Lorraine Frazier, Ph.D.
"We've shown that heart patients who are depressed are more likely to have worse outcomes than those who are not depressed," said Lorraine Frazier, Ph.D., associate professor in the nursing school and principal investigator of the five-year National Institutes of Health (NIH) study. "Now we want to look at a subgroup that has increased inflammatory proteins when they are depressed."
An estimated 12.4 million Americans are living with heart disease and the prevalence of depression in hospitalized heart patients is 20 to 30 percent, according to Frazier. Increased inflammatory proteins can exacerbate heart disease.
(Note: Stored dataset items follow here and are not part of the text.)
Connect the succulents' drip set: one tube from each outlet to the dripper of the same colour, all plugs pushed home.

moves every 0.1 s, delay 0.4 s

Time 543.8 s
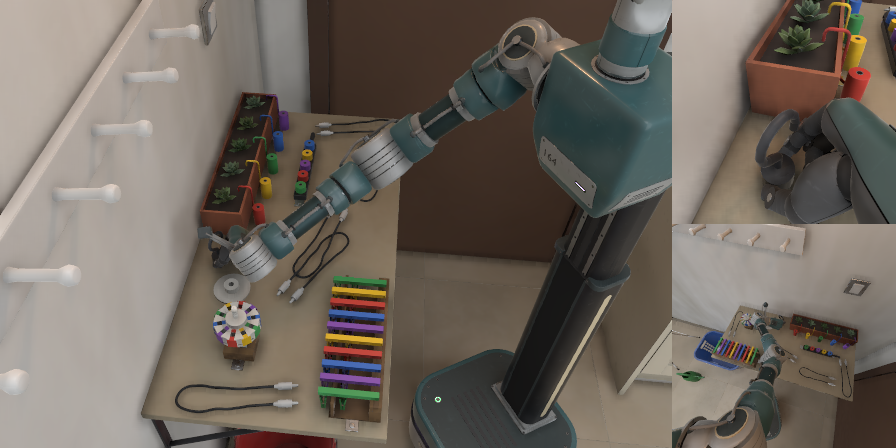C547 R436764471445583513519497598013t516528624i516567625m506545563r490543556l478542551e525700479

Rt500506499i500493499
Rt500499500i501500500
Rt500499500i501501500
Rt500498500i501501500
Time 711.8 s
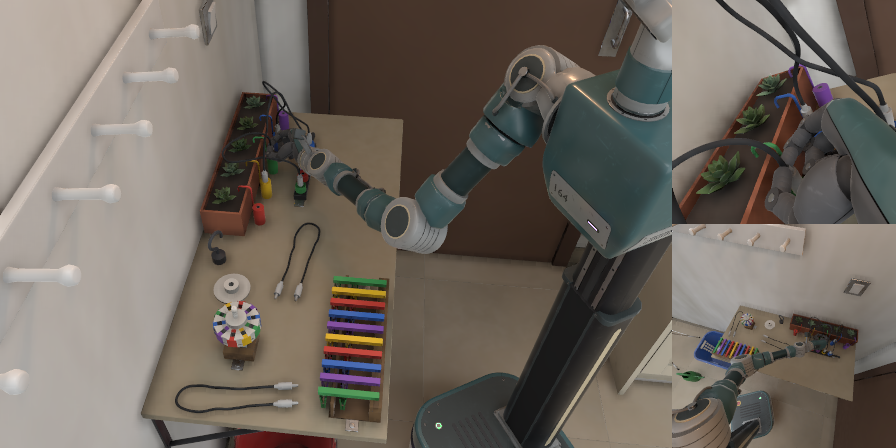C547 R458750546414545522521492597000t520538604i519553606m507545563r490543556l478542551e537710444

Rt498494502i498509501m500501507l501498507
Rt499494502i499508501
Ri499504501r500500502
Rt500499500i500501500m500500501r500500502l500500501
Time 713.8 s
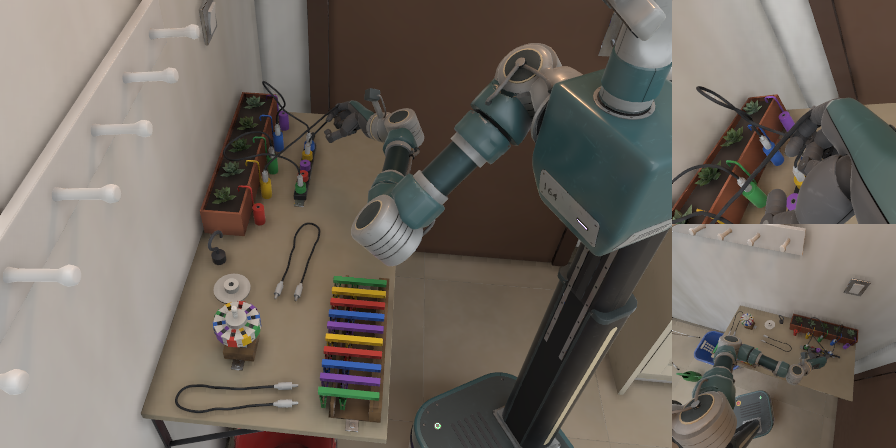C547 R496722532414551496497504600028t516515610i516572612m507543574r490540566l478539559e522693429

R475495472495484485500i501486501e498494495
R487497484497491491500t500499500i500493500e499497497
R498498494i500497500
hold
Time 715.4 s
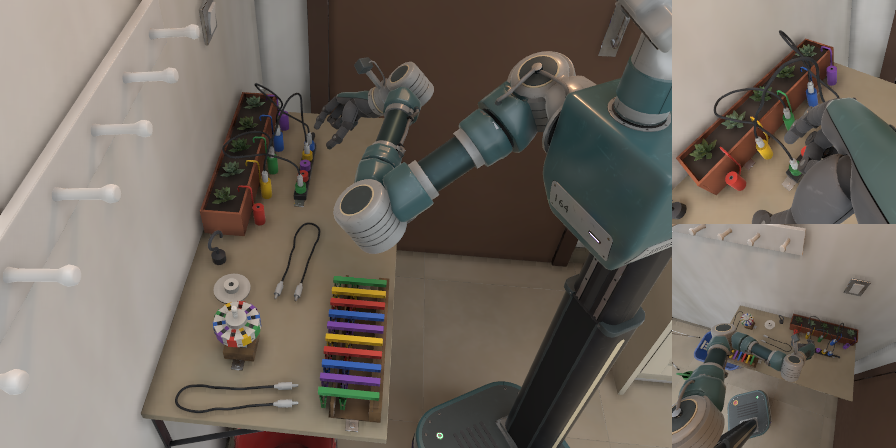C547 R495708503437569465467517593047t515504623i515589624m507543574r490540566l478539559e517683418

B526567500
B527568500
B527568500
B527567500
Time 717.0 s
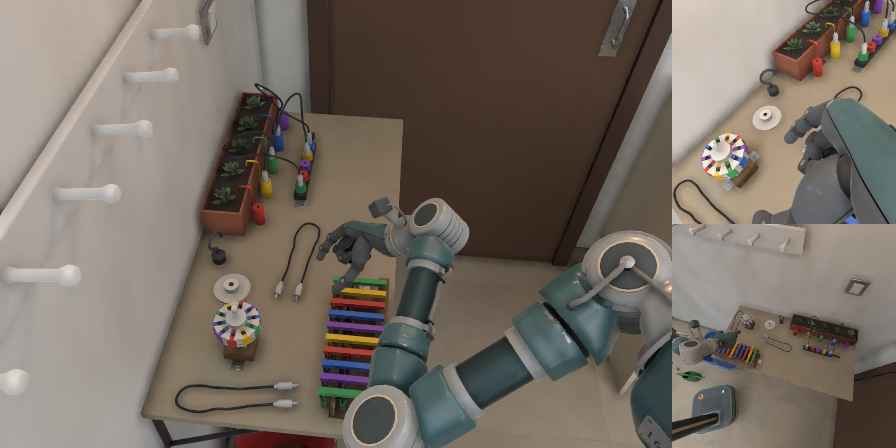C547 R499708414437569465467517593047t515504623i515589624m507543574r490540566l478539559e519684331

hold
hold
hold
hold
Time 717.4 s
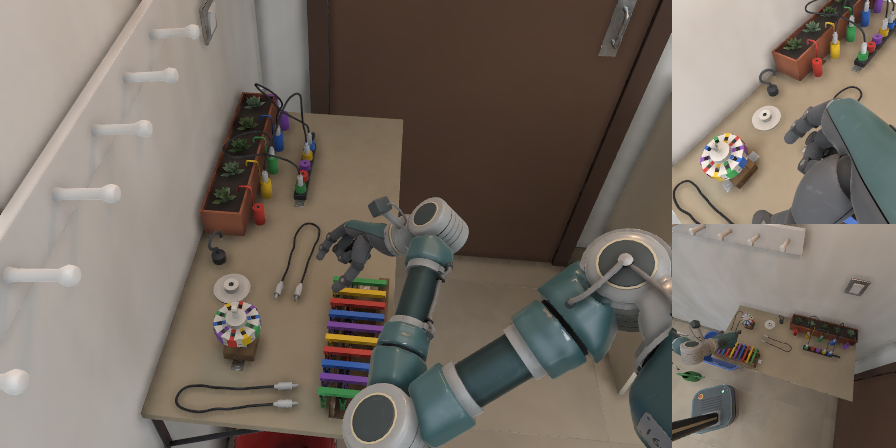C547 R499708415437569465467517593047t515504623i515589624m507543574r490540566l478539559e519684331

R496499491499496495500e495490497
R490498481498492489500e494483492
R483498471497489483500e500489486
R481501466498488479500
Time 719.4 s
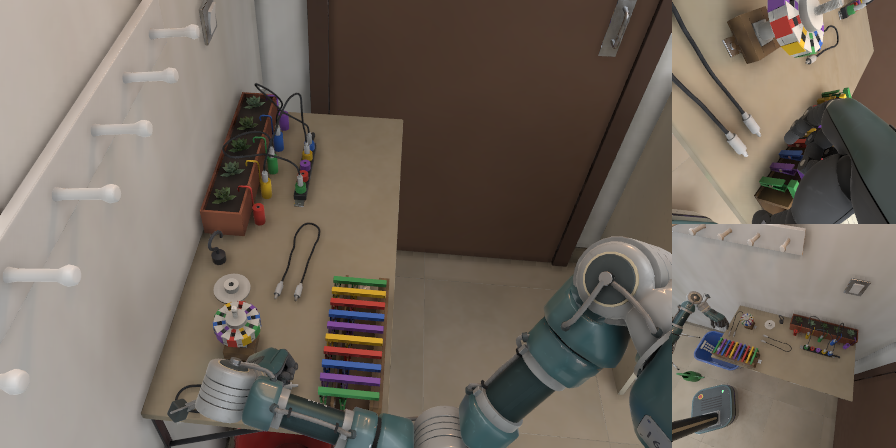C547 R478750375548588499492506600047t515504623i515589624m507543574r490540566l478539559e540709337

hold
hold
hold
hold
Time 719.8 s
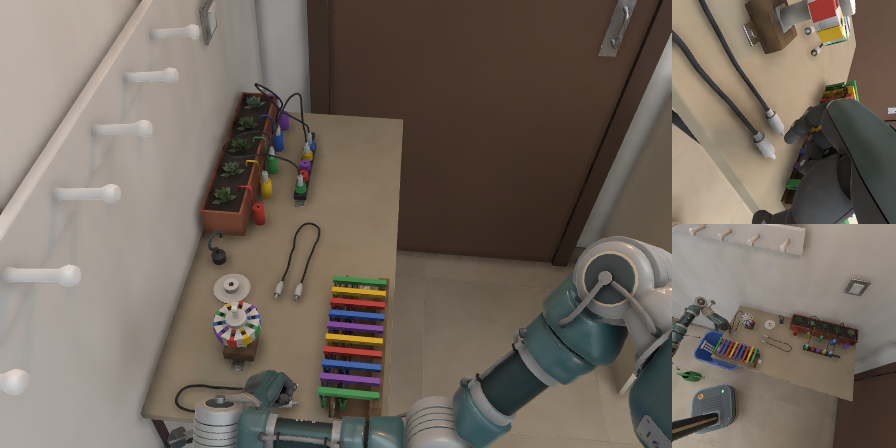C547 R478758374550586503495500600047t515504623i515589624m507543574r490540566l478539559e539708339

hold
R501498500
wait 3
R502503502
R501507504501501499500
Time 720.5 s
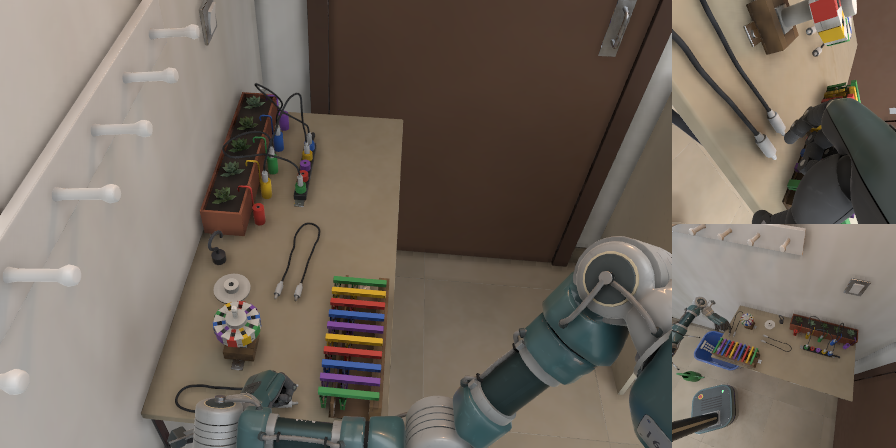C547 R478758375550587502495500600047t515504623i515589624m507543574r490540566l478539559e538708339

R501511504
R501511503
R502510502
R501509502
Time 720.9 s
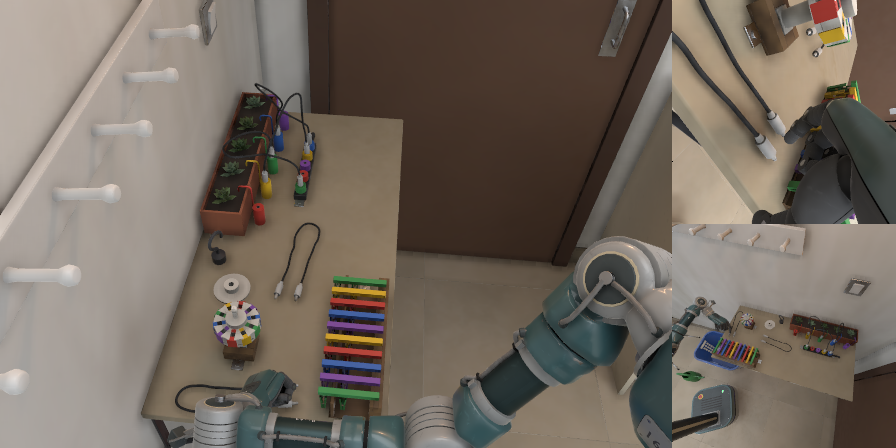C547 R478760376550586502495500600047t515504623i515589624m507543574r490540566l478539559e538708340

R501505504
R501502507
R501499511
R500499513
Researchers will enroll 1,300 patients admitted to St. Luke's Episcopal Hospital, home of the Texas Heart Institute. Blood samples will be taken to measure inflammatory proteins and test for genetic markers and patients will be screened for depression. The patients will be followed for two years.
"Once we identify this group, we will treat them differently because these patients are more likely to have another event," Frazier said. "We can perhaps give them more intense interventions and cognitive therapy as well as medication for depression so they will have better outcomes."
Frazier said the study advances the NIH's interest in studying environmental factors of disease, in particular the environmental triggers of depression and the effects of depression treatments including medications, psychotherapies and self-management techniques such as exercise. In February of 2006, the U.S. Department of Health and Human Services launched an NIH initiative to identify the genetic and environmental links to common illnesses.
The study will include the nursing school's Biological Sciences Laboratory, The University of Texas Science Center at Houston's Human Genetics Center and its Center for Clinical and Translational Sciences, along with Baylor College of Medicine's Maria and Alando J. Ballantyne, M.D., Atherosclerosis Clinical Research Laboratory.
Co-investigators include: Eric Boerwinkle, Ph.D., professor and director, and Kathy Klos, Ph.D., both of the Human Genetics Center; and F. Gerard Moeller, M.D., professor of psychiatry and behavioral sciences at The University of Texas Medical School at Houston. Both Boerwinkle and Moeller also are on faculty at the UT Graduate School of Biomedical Sciences.